I grew up in Durham, New Hampshire, a small town with little to distinguish it but the siting of the University of New Hampshire in the early part of last century. Because of its UNH DNA, Durham has quite an elevated view of itself, and those of us from the town share that feeling. College towns are by nature filled with transients—a quarter or more of the student population turns over every year, and no campus is complete with academic gypsies and hangers-on, adjuncts and instructors of various kinds. Still, Durham did have a core population of tenured professors, college administrators, farmers and descendants of the families that gave names to its streets.
My mother moved to Durham in 1939, when she was 10. My grandfather, Phil Barton, after running schools in Colebrook and Weare for 10 years, was invited to UNH to teach and start the Thompson School of Applied Science, an affiliated two-year degree program. Without wanting to besmirch his memory—something I’ve done enough of in other areas—I must point out UNH honored him in 1970 by building the ugliest building on campus and naming it after him. You could look it up.
Since my mother grew up in Durham, at least from the age of 10 or so on, my roots in town were well-established. When she went to work for the Durham Trust Company (which became Durham Bank, which became part of Portsmouth Bank which became so watered-down I lost track), I was in fourth or fifth grade. Her job, I believe, was to be a familiar face to old Durham families who banked there. I mean, if Bev Barton Howard worked there, the bank must still be a reliable local institution. She was a bellwether of safety and stability, despite having me as a son. (As an aside, when she retired from the bank in the 1980s, she was an officer, yet still made less than the youngest and newest male bank employee.)
White settlers have lived where I grew up since the early 1600s. In that time, a bunch of people have shuffled off this mortal coil—or been dragged as corpses out the front door to the back forty. Regardless of how they left this plane of existence, their bodies had to be buried some place. As a child, walking through the woods behind my house, I thought nothing of coming upon five or eight blocks of granite with or without markings on them. Just another graveyard—rocks holding down the souls of unknown dead. Unkempt graves were a given of my childhood.
Each one of those stones though, represented a human, a man, woman or child who once ran and sang and loved and wept. Now, all that is left of that dance they danced for 80 years or 80 minutes of life is a rock in the woods, bound eventually to be removed so a house or garage could be built.

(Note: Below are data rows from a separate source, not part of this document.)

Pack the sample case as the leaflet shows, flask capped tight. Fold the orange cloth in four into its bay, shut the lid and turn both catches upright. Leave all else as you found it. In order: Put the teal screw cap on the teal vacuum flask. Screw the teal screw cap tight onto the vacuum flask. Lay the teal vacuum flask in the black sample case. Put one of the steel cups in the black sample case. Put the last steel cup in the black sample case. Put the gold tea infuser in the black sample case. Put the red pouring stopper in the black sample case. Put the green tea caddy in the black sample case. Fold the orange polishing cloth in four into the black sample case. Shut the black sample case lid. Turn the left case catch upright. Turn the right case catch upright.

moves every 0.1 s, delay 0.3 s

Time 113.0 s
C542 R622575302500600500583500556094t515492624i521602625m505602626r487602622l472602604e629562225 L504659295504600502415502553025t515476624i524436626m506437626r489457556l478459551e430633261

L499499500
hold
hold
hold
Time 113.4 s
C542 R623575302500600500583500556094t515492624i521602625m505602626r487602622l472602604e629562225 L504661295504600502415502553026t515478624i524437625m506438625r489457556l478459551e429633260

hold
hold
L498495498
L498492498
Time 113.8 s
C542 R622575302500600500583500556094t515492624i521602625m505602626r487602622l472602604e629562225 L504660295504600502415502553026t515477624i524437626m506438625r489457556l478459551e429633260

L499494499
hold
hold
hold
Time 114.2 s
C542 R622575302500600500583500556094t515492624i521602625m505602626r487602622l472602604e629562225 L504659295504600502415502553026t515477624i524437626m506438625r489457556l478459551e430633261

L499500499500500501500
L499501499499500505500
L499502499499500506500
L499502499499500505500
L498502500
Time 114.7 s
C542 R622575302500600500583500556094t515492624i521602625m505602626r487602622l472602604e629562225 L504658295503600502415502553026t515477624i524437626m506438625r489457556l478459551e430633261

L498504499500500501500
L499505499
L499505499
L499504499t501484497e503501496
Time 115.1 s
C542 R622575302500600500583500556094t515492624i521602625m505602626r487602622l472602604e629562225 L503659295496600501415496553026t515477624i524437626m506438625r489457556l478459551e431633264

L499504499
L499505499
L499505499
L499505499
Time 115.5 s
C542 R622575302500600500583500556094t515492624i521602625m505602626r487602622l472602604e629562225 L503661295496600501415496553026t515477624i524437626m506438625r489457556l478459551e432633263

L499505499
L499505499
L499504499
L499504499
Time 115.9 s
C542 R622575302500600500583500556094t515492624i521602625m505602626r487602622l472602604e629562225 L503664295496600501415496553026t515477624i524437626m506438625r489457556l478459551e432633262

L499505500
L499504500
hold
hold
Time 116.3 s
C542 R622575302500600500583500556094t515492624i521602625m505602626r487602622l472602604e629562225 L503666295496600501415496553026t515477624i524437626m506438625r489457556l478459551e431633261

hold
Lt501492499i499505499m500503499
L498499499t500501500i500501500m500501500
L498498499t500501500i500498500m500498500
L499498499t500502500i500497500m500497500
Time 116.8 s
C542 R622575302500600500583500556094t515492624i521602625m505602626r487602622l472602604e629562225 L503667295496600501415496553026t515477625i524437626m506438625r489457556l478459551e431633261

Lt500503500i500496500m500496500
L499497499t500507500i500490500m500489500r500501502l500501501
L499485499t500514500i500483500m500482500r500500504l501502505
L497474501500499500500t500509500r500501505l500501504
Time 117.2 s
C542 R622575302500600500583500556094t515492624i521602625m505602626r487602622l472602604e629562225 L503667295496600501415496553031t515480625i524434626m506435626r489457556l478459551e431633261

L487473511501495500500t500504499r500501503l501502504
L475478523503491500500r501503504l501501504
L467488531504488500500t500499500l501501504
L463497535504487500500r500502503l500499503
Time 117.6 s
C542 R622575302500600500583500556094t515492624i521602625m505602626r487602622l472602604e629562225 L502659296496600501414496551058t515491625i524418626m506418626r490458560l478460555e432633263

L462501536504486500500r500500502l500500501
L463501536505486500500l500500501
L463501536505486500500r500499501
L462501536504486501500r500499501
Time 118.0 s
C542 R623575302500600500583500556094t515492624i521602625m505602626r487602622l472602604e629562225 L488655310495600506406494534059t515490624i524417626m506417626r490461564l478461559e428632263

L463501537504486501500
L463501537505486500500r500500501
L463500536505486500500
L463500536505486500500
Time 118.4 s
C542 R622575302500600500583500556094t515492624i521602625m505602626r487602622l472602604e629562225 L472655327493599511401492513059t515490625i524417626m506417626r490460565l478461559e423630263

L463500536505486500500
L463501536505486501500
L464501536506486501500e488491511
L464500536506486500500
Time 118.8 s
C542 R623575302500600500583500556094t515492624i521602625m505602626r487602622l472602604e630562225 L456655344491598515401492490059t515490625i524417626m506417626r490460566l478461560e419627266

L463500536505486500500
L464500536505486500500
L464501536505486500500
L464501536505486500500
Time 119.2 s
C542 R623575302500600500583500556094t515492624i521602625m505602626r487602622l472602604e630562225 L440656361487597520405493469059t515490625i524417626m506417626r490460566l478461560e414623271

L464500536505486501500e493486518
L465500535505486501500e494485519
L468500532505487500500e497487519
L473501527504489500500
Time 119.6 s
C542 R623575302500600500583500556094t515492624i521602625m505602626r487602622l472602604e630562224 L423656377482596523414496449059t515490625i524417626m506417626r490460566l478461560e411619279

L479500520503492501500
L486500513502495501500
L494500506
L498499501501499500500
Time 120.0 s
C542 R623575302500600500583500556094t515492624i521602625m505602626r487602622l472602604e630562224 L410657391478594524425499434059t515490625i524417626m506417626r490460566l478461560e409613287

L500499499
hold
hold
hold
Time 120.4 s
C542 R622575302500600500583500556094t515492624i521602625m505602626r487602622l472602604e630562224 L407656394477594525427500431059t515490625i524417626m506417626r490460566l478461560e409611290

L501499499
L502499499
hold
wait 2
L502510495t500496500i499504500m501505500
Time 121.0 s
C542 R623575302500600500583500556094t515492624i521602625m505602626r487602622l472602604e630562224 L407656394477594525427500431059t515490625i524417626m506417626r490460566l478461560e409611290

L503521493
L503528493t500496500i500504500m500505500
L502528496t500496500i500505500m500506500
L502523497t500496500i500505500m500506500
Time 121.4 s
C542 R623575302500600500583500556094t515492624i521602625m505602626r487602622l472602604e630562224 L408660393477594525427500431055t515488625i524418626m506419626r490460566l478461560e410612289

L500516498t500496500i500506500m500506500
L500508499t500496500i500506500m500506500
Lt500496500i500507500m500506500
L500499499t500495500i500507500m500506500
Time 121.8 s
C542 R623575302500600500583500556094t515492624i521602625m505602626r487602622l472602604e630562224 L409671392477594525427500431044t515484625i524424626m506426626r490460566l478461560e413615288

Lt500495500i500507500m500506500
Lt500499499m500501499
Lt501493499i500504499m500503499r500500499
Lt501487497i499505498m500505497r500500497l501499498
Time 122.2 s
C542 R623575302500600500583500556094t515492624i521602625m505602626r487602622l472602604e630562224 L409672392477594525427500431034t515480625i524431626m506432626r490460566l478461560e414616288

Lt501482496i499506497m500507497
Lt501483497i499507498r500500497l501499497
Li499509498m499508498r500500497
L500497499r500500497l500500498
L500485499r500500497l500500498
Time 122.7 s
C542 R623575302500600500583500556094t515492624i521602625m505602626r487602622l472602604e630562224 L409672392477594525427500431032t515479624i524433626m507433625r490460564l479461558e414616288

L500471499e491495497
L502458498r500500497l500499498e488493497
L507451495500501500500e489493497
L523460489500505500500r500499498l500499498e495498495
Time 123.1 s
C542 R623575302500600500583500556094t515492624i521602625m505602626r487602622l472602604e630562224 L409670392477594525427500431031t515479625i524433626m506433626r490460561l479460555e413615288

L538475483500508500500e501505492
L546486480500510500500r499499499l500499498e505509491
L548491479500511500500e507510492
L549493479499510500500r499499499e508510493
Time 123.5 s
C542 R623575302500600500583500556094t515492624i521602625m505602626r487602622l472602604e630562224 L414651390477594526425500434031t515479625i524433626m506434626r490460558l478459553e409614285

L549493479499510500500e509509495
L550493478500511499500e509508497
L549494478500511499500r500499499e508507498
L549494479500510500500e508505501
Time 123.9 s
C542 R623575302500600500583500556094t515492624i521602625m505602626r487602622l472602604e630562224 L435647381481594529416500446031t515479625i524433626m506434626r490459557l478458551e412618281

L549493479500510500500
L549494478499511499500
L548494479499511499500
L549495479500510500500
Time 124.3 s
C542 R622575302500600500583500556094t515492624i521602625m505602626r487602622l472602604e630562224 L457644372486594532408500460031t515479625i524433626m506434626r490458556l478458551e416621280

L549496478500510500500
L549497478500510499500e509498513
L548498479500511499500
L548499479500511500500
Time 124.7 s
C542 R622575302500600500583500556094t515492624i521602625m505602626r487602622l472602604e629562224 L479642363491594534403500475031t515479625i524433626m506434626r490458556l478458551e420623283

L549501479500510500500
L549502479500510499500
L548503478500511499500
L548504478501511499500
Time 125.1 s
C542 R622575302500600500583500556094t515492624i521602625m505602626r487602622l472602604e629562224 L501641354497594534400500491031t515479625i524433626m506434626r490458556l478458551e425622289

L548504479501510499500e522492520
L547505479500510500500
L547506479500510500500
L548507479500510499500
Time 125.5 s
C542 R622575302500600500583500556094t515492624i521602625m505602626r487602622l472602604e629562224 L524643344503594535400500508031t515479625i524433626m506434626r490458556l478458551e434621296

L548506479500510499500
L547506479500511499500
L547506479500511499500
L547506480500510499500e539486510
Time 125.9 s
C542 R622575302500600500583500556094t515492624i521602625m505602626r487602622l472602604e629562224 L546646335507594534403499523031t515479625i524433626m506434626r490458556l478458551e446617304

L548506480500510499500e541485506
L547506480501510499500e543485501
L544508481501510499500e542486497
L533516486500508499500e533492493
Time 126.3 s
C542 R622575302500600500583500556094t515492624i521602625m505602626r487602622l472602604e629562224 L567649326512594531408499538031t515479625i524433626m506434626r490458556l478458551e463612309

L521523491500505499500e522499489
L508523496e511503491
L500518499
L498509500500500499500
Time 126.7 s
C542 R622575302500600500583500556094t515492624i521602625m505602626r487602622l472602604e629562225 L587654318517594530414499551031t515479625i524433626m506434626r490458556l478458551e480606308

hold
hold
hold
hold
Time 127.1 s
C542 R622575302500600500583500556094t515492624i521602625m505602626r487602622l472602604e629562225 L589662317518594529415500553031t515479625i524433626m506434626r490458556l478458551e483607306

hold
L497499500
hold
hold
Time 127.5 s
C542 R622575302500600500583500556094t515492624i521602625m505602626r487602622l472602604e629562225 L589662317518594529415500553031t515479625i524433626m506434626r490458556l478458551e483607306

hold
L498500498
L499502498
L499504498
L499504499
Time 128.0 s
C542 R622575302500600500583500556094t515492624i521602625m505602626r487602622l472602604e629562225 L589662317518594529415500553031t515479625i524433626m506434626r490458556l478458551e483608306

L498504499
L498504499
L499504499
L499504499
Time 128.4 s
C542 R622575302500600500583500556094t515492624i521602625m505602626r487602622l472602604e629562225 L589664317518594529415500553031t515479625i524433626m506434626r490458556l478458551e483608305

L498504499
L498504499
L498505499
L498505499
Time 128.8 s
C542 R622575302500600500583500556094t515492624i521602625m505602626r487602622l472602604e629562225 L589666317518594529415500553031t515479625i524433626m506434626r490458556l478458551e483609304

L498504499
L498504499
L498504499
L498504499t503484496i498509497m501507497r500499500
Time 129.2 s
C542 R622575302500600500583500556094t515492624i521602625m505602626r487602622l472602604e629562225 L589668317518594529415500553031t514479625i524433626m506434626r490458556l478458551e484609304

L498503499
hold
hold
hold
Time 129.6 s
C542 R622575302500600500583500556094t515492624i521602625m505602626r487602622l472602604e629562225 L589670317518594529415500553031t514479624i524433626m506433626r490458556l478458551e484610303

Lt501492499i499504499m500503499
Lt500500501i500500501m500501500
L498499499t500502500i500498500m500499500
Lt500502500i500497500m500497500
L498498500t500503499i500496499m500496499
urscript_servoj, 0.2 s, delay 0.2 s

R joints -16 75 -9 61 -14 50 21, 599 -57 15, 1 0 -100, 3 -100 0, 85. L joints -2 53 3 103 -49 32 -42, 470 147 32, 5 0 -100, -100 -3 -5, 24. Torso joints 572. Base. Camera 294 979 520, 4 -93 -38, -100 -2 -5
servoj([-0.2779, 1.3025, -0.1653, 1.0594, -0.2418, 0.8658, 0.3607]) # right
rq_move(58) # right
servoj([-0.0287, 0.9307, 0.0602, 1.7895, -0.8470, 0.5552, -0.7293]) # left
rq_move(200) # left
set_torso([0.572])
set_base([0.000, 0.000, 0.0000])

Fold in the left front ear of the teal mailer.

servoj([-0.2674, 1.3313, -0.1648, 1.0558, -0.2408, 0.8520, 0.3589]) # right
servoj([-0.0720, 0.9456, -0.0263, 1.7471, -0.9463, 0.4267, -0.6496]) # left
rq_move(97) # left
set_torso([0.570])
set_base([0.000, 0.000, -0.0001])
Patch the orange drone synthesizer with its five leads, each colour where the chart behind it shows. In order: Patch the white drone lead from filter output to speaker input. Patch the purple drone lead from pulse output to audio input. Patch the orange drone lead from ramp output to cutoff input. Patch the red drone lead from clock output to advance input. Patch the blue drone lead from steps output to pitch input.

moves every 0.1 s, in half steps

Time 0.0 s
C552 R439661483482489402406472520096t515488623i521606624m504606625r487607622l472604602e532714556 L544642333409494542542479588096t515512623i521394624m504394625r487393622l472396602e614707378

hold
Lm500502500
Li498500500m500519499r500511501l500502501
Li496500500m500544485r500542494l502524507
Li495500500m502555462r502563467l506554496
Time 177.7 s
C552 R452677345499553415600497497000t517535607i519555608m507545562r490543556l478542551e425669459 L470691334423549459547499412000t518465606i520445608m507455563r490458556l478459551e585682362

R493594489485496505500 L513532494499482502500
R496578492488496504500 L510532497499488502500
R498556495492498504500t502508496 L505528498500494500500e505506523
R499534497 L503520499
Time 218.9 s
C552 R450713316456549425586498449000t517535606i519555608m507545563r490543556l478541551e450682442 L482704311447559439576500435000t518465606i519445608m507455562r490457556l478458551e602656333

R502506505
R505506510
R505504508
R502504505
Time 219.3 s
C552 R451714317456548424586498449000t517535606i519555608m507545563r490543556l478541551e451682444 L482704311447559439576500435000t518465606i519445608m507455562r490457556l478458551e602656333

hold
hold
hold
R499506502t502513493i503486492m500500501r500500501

The one thing I can know about the bodies buried in those unvisited tombs—they hadn’t died by duel or by suicide. Dead duelists were buried coffin-less with a stake through their hearts while suicides in early New England were buried on the main road with a cartful of stones thrown down on them. I know of no record of a man committing suicide in the midst of a duel, so I can offer no enlightening trivia on how this was handled.
Before UNH came to Durham, it was known mainly, if at all, for the Oyster River Massacre in 1694, where more than 100 settlers were killed by Abenaki Indians under the command of French leaders, hosted by the local Durham folks. (The choice of the word “hosting” in the previous sentence gives the whole thing an upbeat and collegiate sound. More than 200 years before Durham became a college town, its settlers were playing a home-and-home series with the Indians—“you may have killed us today, but we’ll slaughter you next time!” one can picture a survivor calling out good-naturedly before turning to bury the dead and extinguish the fires.) Although I didn’t know any of the victims personally, not being born for more than 250 years after the mishap, the Oyster River Massacre played a larger role in my childhood than any other pre-Revolutionary act.
Beards Landing, the street I grew up on, was named after, I believe, William Beard, who was killed in a raid before the massacre. He was beheaded and his severed skull impaled on a post outside his garrison. Behind the locked doors, his family was able to observe his death and desecration. As a boy, I knew about burial rites for suicides and duelers, but found no information about the beheaded—for some reason, I assumed their bodies and heads were dragged into the woods. Much of my childhood was devoted to searching for Beard’s skeleton in the woods behind my house, a pleasant childhood pastime. I suspect it’s still there.
The massacre is commemorated by a very nice and romantic park off Route 108 (Newmarket Road) in Durham. At sunrise or dusk, the park is the perfect place to take a lady friend to convince her of your sensitive nature. Looking thoughtfully into the sunrise to the right or the sunset to the left, sigh and say, “Ahhhh, the humanity. Why must we treat each other so?”
She will be yours.
And you can go hand-in-hand to search for skeletons.